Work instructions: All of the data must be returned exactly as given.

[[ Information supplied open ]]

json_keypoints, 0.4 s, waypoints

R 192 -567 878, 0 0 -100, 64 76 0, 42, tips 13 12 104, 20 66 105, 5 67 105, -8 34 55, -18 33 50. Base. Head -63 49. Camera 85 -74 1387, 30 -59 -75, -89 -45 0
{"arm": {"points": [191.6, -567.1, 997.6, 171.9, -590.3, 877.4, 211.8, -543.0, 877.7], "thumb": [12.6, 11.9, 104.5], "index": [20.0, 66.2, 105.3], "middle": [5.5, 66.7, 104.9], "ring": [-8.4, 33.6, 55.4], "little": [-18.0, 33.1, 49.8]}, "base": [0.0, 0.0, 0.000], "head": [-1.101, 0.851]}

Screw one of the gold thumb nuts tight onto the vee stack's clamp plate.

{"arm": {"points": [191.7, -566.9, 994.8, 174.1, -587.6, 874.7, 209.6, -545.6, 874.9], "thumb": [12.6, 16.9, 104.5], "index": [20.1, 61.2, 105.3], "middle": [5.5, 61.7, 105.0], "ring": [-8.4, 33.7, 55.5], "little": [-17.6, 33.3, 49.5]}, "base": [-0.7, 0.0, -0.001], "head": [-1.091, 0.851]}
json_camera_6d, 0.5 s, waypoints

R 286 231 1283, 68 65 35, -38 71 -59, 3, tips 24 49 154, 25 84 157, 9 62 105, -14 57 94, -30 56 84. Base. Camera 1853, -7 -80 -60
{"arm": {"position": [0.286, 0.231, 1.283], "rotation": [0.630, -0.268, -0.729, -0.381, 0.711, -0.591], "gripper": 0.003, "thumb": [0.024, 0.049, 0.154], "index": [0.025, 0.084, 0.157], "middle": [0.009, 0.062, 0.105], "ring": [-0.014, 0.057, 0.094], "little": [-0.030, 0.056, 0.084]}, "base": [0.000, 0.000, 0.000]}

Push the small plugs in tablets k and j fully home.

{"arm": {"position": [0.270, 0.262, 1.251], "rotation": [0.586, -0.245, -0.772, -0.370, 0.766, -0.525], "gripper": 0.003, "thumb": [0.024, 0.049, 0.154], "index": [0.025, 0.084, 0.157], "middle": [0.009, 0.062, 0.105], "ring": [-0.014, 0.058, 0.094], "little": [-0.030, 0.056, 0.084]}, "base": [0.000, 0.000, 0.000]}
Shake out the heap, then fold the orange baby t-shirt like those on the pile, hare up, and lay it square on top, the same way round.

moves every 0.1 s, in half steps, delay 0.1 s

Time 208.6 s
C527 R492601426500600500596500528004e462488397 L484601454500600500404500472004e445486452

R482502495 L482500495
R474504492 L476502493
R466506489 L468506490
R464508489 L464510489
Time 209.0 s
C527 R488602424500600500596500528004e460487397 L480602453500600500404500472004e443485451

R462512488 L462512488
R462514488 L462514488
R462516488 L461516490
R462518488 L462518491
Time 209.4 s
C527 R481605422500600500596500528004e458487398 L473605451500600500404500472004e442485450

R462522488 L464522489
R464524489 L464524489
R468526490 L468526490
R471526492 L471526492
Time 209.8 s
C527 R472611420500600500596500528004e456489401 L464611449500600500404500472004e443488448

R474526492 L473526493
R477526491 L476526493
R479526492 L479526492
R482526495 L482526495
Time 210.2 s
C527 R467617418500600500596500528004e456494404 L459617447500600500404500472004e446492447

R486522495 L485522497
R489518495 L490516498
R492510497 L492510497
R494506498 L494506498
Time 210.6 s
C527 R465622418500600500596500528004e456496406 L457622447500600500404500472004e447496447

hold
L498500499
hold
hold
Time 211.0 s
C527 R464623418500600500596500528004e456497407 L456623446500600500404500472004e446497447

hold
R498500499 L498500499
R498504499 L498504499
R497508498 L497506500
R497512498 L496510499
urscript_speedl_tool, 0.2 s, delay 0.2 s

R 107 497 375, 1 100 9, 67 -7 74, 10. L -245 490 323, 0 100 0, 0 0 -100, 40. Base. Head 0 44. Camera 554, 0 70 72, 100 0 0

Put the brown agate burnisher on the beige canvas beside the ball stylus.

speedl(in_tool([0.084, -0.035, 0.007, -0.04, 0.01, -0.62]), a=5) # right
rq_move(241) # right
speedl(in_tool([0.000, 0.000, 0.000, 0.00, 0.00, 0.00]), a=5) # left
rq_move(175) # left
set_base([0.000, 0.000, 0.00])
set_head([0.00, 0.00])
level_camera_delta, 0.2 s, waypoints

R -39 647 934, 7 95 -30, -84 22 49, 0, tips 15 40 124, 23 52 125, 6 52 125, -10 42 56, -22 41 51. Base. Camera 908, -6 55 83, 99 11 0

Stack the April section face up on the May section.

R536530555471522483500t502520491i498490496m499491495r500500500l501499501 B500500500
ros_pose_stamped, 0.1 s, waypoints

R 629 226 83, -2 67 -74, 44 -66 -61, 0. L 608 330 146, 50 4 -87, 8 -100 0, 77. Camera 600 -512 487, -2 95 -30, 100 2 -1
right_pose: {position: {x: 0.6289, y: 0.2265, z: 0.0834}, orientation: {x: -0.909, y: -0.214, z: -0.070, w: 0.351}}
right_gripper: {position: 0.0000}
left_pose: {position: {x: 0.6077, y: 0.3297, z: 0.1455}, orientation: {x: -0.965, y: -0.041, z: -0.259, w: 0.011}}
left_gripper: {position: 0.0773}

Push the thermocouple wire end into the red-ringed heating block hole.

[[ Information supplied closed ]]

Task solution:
json_keypoints, 0.4 s, waypoints

R 192 -567 878, 0 0 -100, 64 76 0, 42, tips 13 12 104, 20 66 105, 5 67 105, -8 34 55, -18 33 50. Base. Head -63 49. Camera 85 -74 1387, 30 -59 -75, -89 -45 0
{"arm": {"points": [191.6, -567.1, 997.6, 171.9, -590.3, 877.4, 211.8, -543.0, 877.7], "thumb": [12.6, 11.9, 104.5], "index": [20.0, 66.2, 105.3], "middle": [5.5, 66.7, 104.9], "ring": [-8.4, 33.6, 55.4], "little": [-18.0, 33.1, 49.8]}, "base": [0.0, 0.0, 0.000], "head": [-1.101, 0.851]}

Screw one of the gold thumb nuts tight onto the vee stack's clamp plate.

{"arm": {"points": [191.7, -566.9, 994.8, 174.1, -587.6, 874.7, 209.6, -545.6, 874.9], "thumb": [12.6, 16.9, 104.5], "index": [20.1, 61.2, 105.3], "middle": [5.5, 61.7, 105.0], "ring": [-8.4, 33.7, 55.5], "little": [-17.6, 33.3, 49.5]}, "base": [-0.7, 0.0, -0.001], "head": [-1.091, 0.851]}
json_camera_6d, 0.5 s, waypoints

R 286 231 1283, 68 65 35, -38 71 -59, 3, tips 24 49 154, 25 84 157, 9 62 105, -14 57 94, -30 56 84. Base. Camera 1853, -7 -80 -60
{"arm": {"position": [0.286, 0.231, 1.283], "rotation": [0.630, -0.268, -0.729, -0.381, 0.711, -0.591], "gripper": 0.003, "thumb": [0.024, 0.049, 0.154], "index": [0.025, 0.084, 0.157], "middle": [0.009, 0.062, 0.105], "ring": [-0.014, 0.057, 0.094], "little": [-0.030, 0.056, 0.084]}, "base": [0.000, 0.000, 0.000]}

Push the small plugs in tablets k and j fully home.

{"arm": {"position": [0.270, 0.262, 1.251], "rotation": [0.586, -0.245, -0.772, -0.370, 0.766, -0.525], "gripper": 0.003, "thumb": [0.024, 0.049, 0.154], "index": [0.025, 0.084, 0.157], "middle": [0.009, 0.062, 0.105], "ring": [-0.014, 0.058, 0.094], "little": [-0.030, 0.056, 0.084]}, "base": [0.000, 0.000, 0.000]}
Shake out the heap, then fold the orange baby t-shirt like those on the pile, hare up, and lay it square on top, the same way round.

moves every 0.1 s, in half steps, delay 0.1 s

Time 208.6 s
C527 R492601426500600500596500528004e462488397 L484601454500600500404500472004e445486452

R482502495 L482500495
R474504492 L476502493
R466506489 L468506490
R464508489 L464510489
Time 209.0 s
C527 R488602424500600500596500528004e460487397 L480602453500600500404500472004e443485451

R462512488 L462512488
R462514488 L462514488
R462516488 L461516490
R462518488 L462518491
Time 209.4 s
C527 R481605422500600500596500528004e458487398 L473605451500600500404500472004e442485450

R462522488 L464522489
R464524489 L464524489
R468526490 L468526490
R471526492 L471526492
Time 209.8 s
C527 R472611420500600500596500528004e456489401 L464611449500600500404500472004e443488448

R474526492 L473526493
R477526491 L476526493
R479526492 L479526492
R482526495 L482526495
Time 210.2 s
C527 R467617418500600500596500528004e456494404 L459617447500600500404500472004e446492447

R486522495 L485522497
R489518495 L490516498
R492510497 L492510497
R494506498 L494506498
Time 210.6 s
C527 R465622418500600500596500528004e456496406 L457622447500600500404500472004e447496447

hold
L498500499
hold
hold
Time 211.0 s
C527 R464623418500600500596500528004e456497407 L456623446500600500404500472004e446497447

hold
R498500499 L498500499
R498504499 L498504499
R497508498 L497506500
R497512498 L496510499
urscript_speedl_tool, 0.2 s, delay 0.2 s

R 107 497 375, 1 100 9, 67 -7 74, 10. L -245 490 323, 0 100 0, 0 0 -100, 40. Base. Head 0 44. Camera 554, 0 70 72, 100 0 0

Put the brown agate burnisher on the beige canvas beside the ball stylus.

speedl(in_tool([0.084, -0.035, 0.007, -0.04, 0.01, -0.62]), a=5) # right
rq_move(241) # right
speedl(in_tool([0.000, 0.000, 0.000, 0.00, 0.00, 0.00]), a=5) # left
rq_move(175) # left
set_base([0.000, 0.000, 0.00])
set_head([0.00, 0.00])
level_camera_delta, 0.2 s, waypoints

R -39 647 934, 7 95 -30, -84 22 49, 0, tips 15 40 124, 23 52 125, 6 52 125, -10 42 56, -22 41 51. Base. Camera 908, -6 55 83, 99 11 0

Stack the April section face up on the May section.

R536530555471522483500t502520491i498490496m499491495r500500500l501499501 B500500500
ros_pose_stamped, 0.1 s, waypoints

R 629 226 83, -2 67 -74, 44 -66 -61, 0. L 608 330 146, 50 4 -87, 8 -100 0, 77. Camera 600 -512 487, -2 95 -30, 100 2 -1
right_pose: {position: {x: 0.6289, y: 0.2265, z: 0.0834}, orientation: {x: -0.909, y: -0.214, z: -0.070, w: 0.351}}
right_gripper: {position: 0.0000}
left_pose: {position: {x: 0.6077, y: 0.3297, z: 0.1455}, orientation: {x: -0.965, y: -0.041, z: -0.259, w: 0.011}}
left_gripper: {position: 0.0773}

Push the thermocouple wire end into the red-ringed heating block hole.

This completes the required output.